Der Farbe kann ein weitaus höherer Volumenanteil von Pigmenten und Füllstoffen zugegeben werden; außerdem benötigt sie nicht das lange, konstante Feuchthalten im Trocknungsprozess und ist bis zu einem gewissen Grad wasserfest. Durch die starke Klebkraft haftet sie auch auf sehr glatten Untergründen. Vorsicht ist allerdings bei zu hoher Konzentration des Kasein geboten: die beim Trocknen entstehenden extrem starken Spannungen können schwache oder poröse Untergründe zum Abplatzen bringen. Ein weiterer Nachteil der Farbe besteht in ihrer geringen Haltbarkeit: im offenen Zustand bietet das Kasein einen idealen Nährboden für Bakterien und Pilze und muss daher in wenigen Tagen verbraucht werden.

Untergrundbehandlung

Reine Kalkfarbe haftet auf einer Vielzahl schwach saugender Untergründe, zum Beispiel Lehm, Holz und verschiedene Putze. Stark saugende Gründe sollten mit Tiefgrund vorbehandelt werden; für sehr glatte, nicht saugende Untergründe, etwa aus Metall, ist Kalkkaseinfarbe besser geeignet.

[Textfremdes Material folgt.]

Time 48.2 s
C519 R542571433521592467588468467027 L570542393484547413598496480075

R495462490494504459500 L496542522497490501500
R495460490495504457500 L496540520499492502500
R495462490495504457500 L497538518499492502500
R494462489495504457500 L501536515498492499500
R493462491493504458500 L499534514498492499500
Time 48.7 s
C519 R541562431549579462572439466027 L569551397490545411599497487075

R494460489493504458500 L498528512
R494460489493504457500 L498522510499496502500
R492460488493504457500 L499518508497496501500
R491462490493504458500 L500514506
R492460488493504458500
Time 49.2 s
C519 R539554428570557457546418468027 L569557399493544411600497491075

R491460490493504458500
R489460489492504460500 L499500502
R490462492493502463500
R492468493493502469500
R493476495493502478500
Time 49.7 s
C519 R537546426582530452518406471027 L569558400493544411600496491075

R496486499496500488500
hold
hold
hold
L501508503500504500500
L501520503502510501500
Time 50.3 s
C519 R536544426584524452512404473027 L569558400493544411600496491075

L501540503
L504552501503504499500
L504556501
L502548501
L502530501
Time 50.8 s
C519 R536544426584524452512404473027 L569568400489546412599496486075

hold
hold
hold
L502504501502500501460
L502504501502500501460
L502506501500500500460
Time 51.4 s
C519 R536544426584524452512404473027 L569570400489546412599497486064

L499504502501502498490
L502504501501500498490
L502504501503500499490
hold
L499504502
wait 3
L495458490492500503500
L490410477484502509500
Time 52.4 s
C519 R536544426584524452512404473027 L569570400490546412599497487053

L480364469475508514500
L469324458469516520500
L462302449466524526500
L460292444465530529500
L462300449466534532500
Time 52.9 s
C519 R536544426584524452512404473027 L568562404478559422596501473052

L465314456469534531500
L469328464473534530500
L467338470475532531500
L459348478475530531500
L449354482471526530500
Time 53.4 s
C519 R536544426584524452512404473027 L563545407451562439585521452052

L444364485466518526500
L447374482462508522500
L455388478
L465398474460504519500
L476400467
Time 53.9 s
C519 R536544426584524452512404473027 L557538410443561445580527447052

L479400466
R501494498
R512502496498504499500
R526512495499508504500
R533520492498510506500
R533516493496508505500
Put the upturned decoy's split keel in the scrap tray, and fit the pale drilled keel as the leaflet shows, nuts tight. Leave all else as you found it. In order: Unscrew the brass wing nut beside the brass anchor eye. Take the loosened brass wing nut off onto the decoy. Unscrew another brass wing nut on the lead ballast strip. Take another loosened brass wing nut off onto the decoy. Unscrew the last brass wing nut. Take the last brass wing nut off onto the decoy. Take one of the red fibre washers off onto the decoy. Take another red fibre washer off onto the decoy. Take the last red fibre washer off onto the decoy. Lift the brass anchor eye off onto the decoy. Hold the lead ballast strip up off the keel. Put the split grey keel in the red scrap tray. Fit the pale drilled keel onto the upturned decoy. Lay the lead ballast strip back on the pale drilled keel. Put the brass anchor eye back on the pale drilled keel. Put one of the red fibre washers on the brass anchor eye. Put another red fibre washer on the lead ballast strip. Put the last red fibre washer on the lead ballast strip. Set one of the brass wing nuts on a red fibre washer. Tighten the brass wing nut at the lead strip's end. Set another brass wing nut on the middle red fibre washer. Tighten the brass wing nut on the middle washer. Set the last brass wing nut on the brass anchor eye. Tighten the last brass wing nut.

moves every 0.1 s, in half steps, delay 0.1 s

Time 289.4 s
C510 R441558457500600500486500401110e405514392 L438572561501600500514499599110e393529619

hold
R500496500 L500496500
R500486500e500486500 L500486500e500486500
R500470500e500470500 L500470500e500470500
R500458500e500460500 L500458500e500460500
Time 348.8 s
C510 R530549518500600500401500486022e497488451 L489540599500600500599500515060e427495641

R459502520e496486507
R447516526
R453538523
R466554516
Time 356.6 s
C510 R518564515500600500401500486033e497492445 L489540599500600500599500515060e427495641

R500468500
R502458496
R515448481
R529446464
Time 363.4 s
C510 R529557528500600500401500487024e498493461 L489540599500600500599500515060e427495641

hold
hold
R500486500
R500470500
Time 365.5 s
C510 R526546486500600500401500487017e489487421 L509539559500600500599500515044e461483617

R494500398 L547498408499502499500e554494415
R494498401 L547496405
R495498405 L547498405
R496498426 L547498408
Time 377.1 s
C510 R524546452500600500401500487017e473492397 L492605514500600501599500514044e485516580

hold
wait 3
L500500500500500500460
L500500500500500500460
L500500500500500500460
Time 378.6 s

Restaurierung und Denkmalpflege

Wegen ihrer Porosität führt Kalkfarbe Feuchtigkeit nach außen ab; nicht vollständig abgebundene Bestandteile wirken schwach alkalisch und somit antibakteriell und fungizid. Daher ist die Farbe ideal für Räume mit hoher Luftfeuchtigkeit oder mit starken Schwankungen im Feuchtigkeitsgrad geeignet und trägt dazu bei, feuchtigkeitsempfindliche Untergründe (Holz, Lehm o.ä.) trocken zu halten und Schimmelbildung zu vermeiden. Zudem ist es bei vielen denkmalgeschützten Bauten ohnehin erforderlich, die Technik des Originalanstrichs zu verwenden.

Besonderheiten

Den bereits genannten positiven Eigenschaften – die feuchtigkeitsregulierende, desinfizierende und kühlende Wirkung sowie das lebendige Erscheinungsbild – steht gegenüber, dass die Farbe in der Verarbeitung sehr anspruchsvoll und fehleranfällig ist, sodass sie nicht immer abrieb- und wasserfest ist. Besonders im Außenbereich wird sie schnell durch den Regen von Fassaden abgewaschen. In Gegenden mit einer hohen Schwefelkonzentration in der Luft (etwa bei hohem Verkehrsaufkommen) reagiert das Calcium mit dem Schwefel zu Gips; dieser ist wasserlöslich und wäscht sich noch schneller herunter.